In 2009, a team of scientists from the Field Museum and the University of California at Santa Cruz examined the isotopic composition of lion bones and hair. They found out that the first lion ate eleven people, and the second - twenty-four. One of the authors of the study, Field Museum curator Bruce Patterson (no relation to D. G. Patterson), stated: “The rather ridiculous statements that Colonel Patterson made in his book can now be largely refuted,” while another author, Associate professor of anthropology at the University of California, Nathaniel Dominy, said: "Our evidence speaks of the number of people eaten, but not the number of people killed."

The story of the cannibals from Tsavo became the basis for the films Bwana Devil (1952), Killers of Kilimanjaro (1959) and The Ghost and the Darkness (1996). In the last film, Patterson was played by Val Kilmer, and the lions were named Ghost and Darkness.

In 1898, Britain began building a railway bridge over the Tsavo River in Kenya. Over the next nine months, the construction workers became the constant target of two killer lions. The predators were distinguished by their large size (more than three meters in length) and, like many lions in the Tsavo region, the absence of a mane. At first, the lions attacked the workers at night, dragging people from the tents into the thicket and devouring them there. However, soon the predators lost their fear so much that they devoured the victims right next to the tents. The size, ferocity and cunning of the two killer lions were so great that many locals believed the predators were demons trying to drive out the British invaders, and hundreds of railway workers left the construction site. As a result, the construction of the bridge was curtailed - no one wanted to become the next victim of the "devil lions". Often lions did not eat their victims, but simply killed for pleasure. Because of this, the lions received speaking names: Ghost and Darkness, hunters were repeatedly sent to search for and capture them, but the lions each time managed to evade persecution. Everyone noted that there was something diabolical and mystical in them.

John Henry Patterson, the chief engineer in charge of the railroad bridge, decided to kill the raptors: in December 1989, he shot one of two lions and killed the other two weeks later. By this time, the lions had killed about 140 people.
During their wanderings across the savannah, Patterson and Remington found a stinking cave where human remains were rotting. Some organs were simply bitten, and something was not touched at all. From this they deduced that lions hunted not only for food, but also for the thrill.

While they were looking for them, they never met the lions face to face, but often heard their rapid breathing or a dull roar. In the darkness, because of the grass, they sometimes noticed the glare of cat's eyes, but they quickly disappeared. The lions came quite close to the hunters, but people understood this only after some time. At some points, according to Patterson and Remington, it seemed to them that they were being hunted for them.

The situation escalated. A couple of men realized that this was not just a hunt, but a race to the bottom. The killing of the lions was to end the bloodshed that had begun nine months earlier. After unsuccessful attempts, the first lion was killed on December 9, 1898. Twenty days later, the second was also defeated. Later, the hunter told how even 9 shots did not stop the beast. “At the last moment, he tried to attack me. I'm lucky!" Patterson recalled.

This cave exists to this day, and although human bones were seized, local residents claim that human remains can still be found inside.

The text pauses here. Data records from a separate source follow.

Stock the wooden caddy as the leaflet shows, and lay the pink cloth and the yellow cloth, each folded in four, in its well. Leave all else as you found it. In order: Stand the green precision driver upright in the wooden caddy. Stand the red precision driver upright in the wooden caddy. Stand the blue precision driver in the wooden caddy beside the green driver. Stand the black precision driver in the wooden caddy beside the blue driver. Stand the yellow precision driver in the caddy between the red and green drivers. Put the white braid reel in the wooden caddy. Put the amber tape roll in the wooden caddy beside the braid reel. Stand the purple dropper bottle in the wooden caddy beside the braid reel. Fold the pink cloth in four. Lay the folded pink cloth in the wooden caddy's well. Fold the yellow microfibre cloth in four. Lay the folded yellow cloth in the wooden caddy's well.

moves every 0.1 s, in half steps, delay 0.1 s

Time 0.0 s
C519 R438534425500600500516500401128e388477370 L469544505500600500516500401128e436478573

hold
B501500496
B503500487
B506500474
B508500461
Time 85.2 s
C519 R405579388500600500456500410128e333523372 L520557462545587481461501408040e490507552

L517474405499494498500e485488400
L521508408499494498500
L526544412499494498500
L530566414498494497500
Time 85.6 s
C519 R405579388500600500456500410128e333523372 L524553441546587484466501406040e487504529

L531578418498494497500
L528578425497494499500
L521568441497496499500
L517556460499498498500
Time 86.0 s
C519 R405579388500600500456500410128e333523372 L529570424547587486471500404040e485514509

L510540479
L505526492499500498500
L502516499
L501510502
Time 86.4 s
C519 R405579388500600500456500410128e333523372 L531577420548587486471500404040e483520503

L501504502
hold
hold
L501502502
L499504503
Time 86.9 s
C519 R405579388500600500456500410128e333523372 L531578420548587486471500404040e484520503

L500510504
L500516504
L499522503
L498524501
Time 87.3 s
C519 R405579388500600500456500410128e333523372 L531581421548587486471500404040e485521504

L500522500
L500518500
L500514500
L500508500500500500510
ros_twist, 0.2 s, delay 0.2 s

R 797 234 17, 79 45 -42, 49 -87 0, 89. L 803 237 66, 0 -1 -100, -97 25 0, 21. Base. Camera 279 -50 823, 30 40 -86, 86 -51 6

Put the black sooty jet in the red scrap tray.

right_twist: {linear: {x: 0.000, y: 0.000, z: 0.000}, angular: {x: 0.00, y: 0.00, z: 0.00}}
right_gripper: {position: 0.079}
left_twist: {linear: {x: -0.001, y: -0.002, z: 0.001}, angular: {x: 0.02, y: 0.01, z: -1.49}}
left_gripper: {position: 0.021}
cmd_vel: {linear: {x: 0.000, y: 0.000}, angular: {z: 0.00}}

This fact seems very strange, considering that ordinary lions do not equip their own den. Today, the remains of two famous killer lions are kept in a museum in Chicago, although the Kenyan authorities have already expressed their intention to build a museum entirely dedicated to predators and their prey. The size of the lions was also noteworthy: the first of the lions was 3 meters long (from the nose to the tip of the tail). It was so heavy that it took 8 people to carry it to the camp.